Bin Laden also used his millions to bankroll terrorist training camps in Sudan, the Philippines and Afghanistan, sending “holy warriors” to foment revolution and fight with fundamentalist Muslim forces across North Africa, in Chechnya, Tajikistan and Bosnia.
Until the capture of one of his top al Qaeda lieutenants in March 2003, there had been no confirmation of his whereabouts — or even that he was still alive — since late 2001, when he appeared in a series of videotapes later released to news organizations.
In recent years, several audio recordings of bin Laden have been authenticated by U.S. officials and made public. In an 18-minute videotape weeks before the 2004 U.S. presidential election, bin Laden threatened fresh attacks on the United States as well as his intent to push America into bankruptcy.
Young Man With a Privileged Life
Born in 1957, bin Laden was a son of Saudi Arabia’s wealthiest construction magnate. Saudi sources remembered him as a typical young man whose intense religiosity began to emerge as he grew fascinated with the ancient mosques of Mecca and Medina, which his family’s company was involved in rebuilding.
Bin Laden attended schools in Jedda, Saudi Arabia, and was encouraged to marry early, at the age of 17, to a Syrian girl and family relation.

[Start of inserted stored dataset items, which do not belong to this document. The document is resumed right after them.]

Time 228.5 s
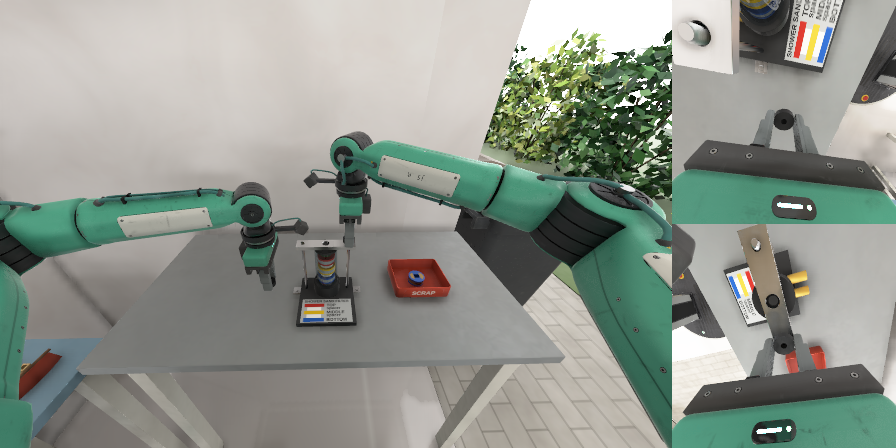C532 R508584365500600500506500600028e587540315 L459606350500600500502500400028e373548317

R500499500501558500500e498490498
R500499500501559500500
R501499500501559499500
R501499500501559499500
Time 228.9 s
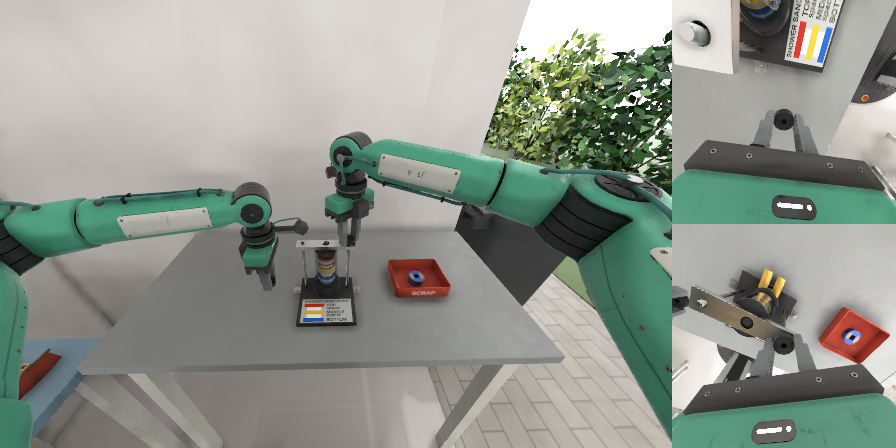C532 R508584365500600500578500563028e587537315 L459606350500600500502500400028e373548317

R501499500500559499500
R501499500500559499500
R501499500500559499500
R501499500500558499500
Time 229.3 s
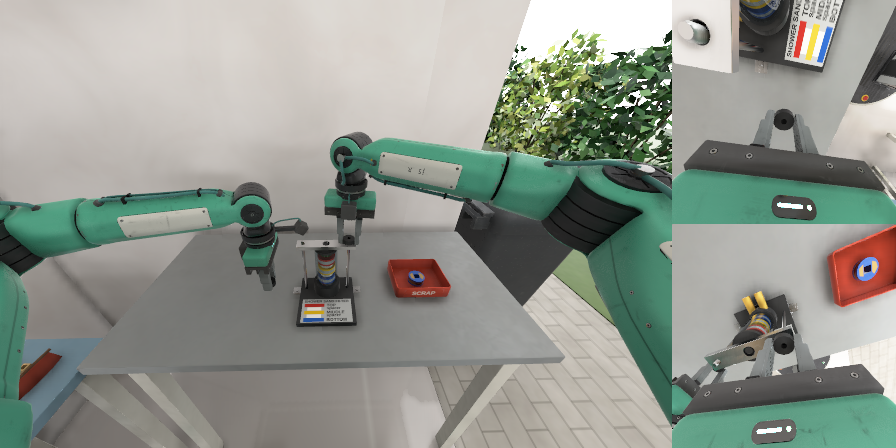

She was to be the first of several wives. He attended King Abdul-Aziz University and was slated to join the family business. He soon chose a different path, however.
Former classmates of bin Laden recall him as a frequent patron of nightclubs, who drank and caroused with his Saudi royalty cohorts. Yet it was also at the university that bin Laden met the Muslim fundamentalist Sheik Abdullah Azzam, perhaps his first teacher of religious politics and his earliest radical influence.
Azzam spoke fervently of the need to liberate Islamic nations from foreign interests and interventions, and he indoctrinated his disciples in the strictest tenets of the Muslim faith. Bin Laden, however, would eventually cultivate a brand of militant religious extremism that exceeded his teacher’s.
He began his relationship with fundamental Islamic groups in the early 1970s. His religious passion exploded in 1979 when Russia invaded Afghanistan. Bin Laden left his comfortable Saudi home for Afghanistan to participate in the Afghan jihad, or holy war, against the Soviet Union — a cause that the United States funded, pouring $3 billion into the Afghan resistance via the CIA.
Turning Against the Saudi Elite
His active opposition to the Soviet Union and his monetary support in purchasing arms, establishing training camps, and building houses, roads and other infrastructure, cemented his position as a hero among many people.
In 1988, he and the Egyptians founded al Qaeda, (“The Base”), a network initially designed to build fighting power for the Afghan resistance.
Bin Laden’s politics became more radical during the war. Upon returning to his home in Saudi Arabia, he was widely honored as a hero. But he returned to a country that he perceived had stepped away from the fundamentals of Islam. He declared the Saudi ruling family “insufficiently Islamic” and increasingly advocated the use of violence to force movement toward extremism.
Bin Laden saw American influence in Saudi Arabia as counter to everything he believed. He fell into disfavor with the Saudi government and moved his family to Sudan where he established terrorist camps — training and equipping terrorists from a dozen countries.
Bin Laden would not compromise his religious beliefs and after three years of continued criticism of the Saudi royal family, his own family disowned him.
Saudi Arabia stripped bin Laden of his citizenship in the mid-’90s for his alleged activities against the royal family, after he had left the country for Sudan. He later was expelled from Sudan under U.S., Egyptian and Saudi pressure. In 1996, he took refuge in Afghanistan.
Back to Afghanistan
Former mujahideen commanders close to the Taliban said that, in Afghanistan, bin Laden bankrolled the hard-line Islamic militia’s capture of Kabul under the leadership of Mullah Mohammed Omar. He became one of Omar’s most trusted advisers.